A reportagem do Tribuna do Pampa conversou de forma especial com a juíza do 1º Juizado de Violência Doméstica e Familiar Contra a Mulher de Porto Alegre, a pedritense Madgéli Frantz Machado. Na conversa, pela atuação na área, foram questionados de que forma a magistrada vê o tema de violência contra a mulher atualmente
no Estado, como a pandemia da Covid-19 colaborou para os crimes e que medidas podem ser tomadas para mudar esta realidade, bem como foi abordada a confiança nos órgãos de segurança e ações judiciais. Por fim, ela deixa sua mensagem à sociedade.

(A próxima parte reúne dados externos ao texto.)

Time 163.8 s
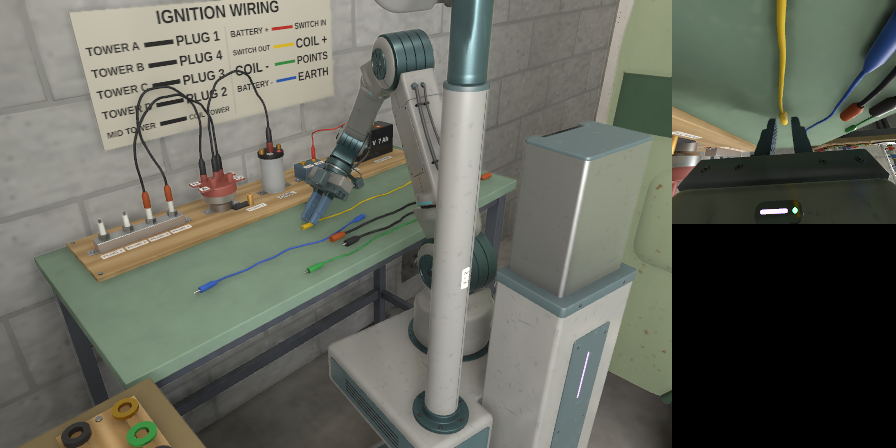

VISÃO DO TEMA – De acordo com a juíza Madgéli Machado, a violência contra a mulher é um tema que tem sido pauta em diversos espaços e isso é importante que aconteça. “A Lei Maria da Penha veio com essa proposta de mobilizar e chamar a atenção de toda a sociedade brasileira para um tema que é considerado uma pandemia global, um problema de saúde pública, que afeta mulheres e meninas em diversas etapas de suas vidas”, afirmou.

Ela citou pontos críticos no enfrentamento da violência do- méstica no RS, como a aprovação da lei estadual que cria abrigos para mulheres em situação de violência doméstica e a ausência de programas assistenciais do governo federal, estadual ou municipal, para a inclusão das vítimas que necessitam desse apoio, especialmente para recomeçar as suas vidas. “Sem a possibilidade de acolhimento em local seguro, muitas delas sequer denunciam as violências sofridas. É urgente que essa lei seja efetivada, pois o Estado não pode ser conivente com a violência. Muitas sequer possuem condições de pagar uma passagem de ônibus para se deslocar até os atendimentos, seja na Delegacia de Polícia, seja no Poder Judiciário, ou nos serviços de saúde, ou, ainda, não possuem local para moradia”, expôs.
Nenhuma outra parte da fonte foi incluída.